Preliminary "foot in the door" SQLite support #870

brandur · 2025-05-01T04:36:38Z

Here, add an implementation for SQLite. The new driver passes the entire
driver test suite (including some newly added tests), and checks out
against a new end-to-end suite of client tests targeting it. I think at
this point we can consider it to be largely functional, although with
minimal real-world vetting, but at least alpha quality that we can start
putting in front of users.

The main reason this turned out to be quite an effort is that SQLite,
although nominally supporting a lot of the same syntax Postgres does,
just has a lot of unexpected limitations and quirks that all need to be
tracked down separately and a workaround added. For example:

SQLite doesn't really have data types. Everything is either an
integer, real, text, or blob, and anything more sophisticated just has
to be shoehorned into one of these types. For example, there's no
boolean. Despite the fanfare recently, there isn't even a jsonb. Jsonb
gets pushed into a blob.
The most annoying missing data type is a timestamp. Date/times are
stored as either Unix integers or strings, and SQLite provides a
number of obnoxious, error-prone, built-ins to work with them.
No arrays.
No modification operations in CTEs. (Although counting my lucky stars
that CTEs are supported at least.)
No listen/notify.

Aside from that though, we had to get some testing infrastructure in
place, and our testing has traditionally been quite affixed to Postgres,
which would've made a lot of changes necessary. However, the schema
additions in #848 do help to make this quite a bit easier with the
driver-based TestSchema and TestTx functions, and because they raise
schema automatically, it doesn't complicate test setup instructions in
any way by adding extra steps.

A new TestDriverRiverSQLite test has been added to run the full
barrage of driver tests for SQLite. I've also added a new family of
TestClientWithDriver tests that are similar to TestDriver* in that
they run for each of our supported drivers, but in this case they do a
series of end-to-end tests to more fully exercise the entire River
client.
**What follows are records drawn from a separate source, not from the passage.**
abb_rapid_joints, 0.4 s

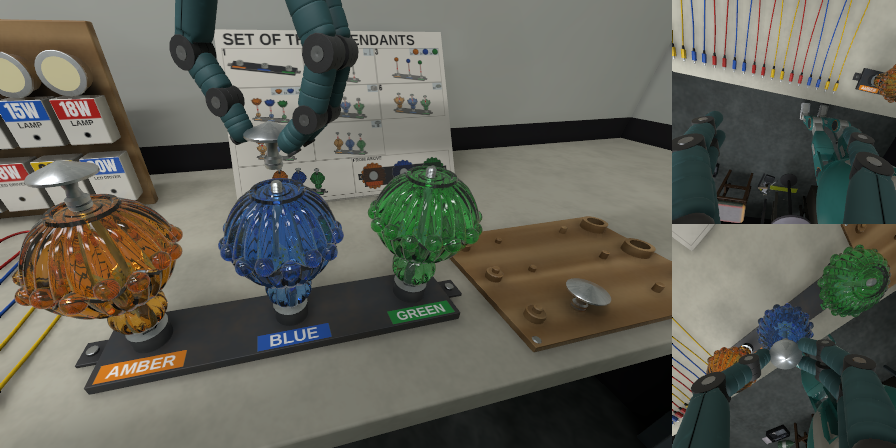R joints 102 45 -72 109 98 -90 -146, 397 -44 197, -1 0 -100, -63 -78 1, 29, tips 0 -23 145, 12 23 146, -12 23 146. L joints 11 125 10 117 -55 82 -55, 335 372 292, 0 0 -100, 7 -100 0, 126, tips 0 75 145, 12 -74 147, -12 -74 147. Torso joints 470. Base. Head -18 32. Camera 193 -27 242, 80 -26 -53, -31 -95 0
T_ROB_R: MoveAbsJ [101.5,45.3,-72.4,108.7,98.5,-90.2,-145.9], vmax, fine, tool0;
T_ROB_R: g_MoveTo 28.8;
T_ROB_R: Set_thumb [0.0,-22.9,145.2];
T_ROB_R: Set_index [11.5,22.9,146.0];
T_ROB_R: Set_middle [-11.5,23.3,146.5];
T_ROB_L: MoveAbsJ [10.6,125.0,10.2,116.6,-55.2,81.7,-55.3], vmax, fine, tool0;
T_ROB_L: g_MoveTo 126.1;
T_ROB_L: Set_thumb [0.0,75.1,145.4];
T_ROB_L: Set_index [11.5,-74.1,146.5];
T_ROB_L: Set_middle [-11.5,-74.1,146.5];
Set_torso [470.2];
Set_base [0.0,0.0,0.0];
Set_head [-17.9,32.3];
I added a respectable set of base client driver tests that walks
each driver through all basic functionality (including for features that
are higher risk of failing from one database compared to the next like
JobList), but as with most tests, they could stand to be extended
further, which I'm sure we'll get to in the future.

An example test for SQLite has been added, demonstrating the use of
River with a SQLite driver and in-memory SQLite database.

A few caveats:

I've found that the combination of SQLite's reduced capabilities +
sqlc's bugginess [1] make bit batch insert/update operations basically
impossible (I tried every workaround I could possibly thin of), so
these are done in loops of individual operations instead. I think
this is okay for now though. For one, sqlc will hopefully get these
limitations fixed eventually, and for two, SQLite databases will often
be running locally, meaning the round trip cost per operation is much
lower than what we'd see in a hosted Postgres somewhere.
It's not totally clear that having a SQLite implementation will be
"worth it enough" in the long run given that it will add some
difficulty to non-trivial future database-related operations. My hope
is that as it's in a prerelease state, we can gauge how bad it is to
keep up to date. If it feels like way more effort than it's worth, we
can still axe it before it ever becomes a functional driver.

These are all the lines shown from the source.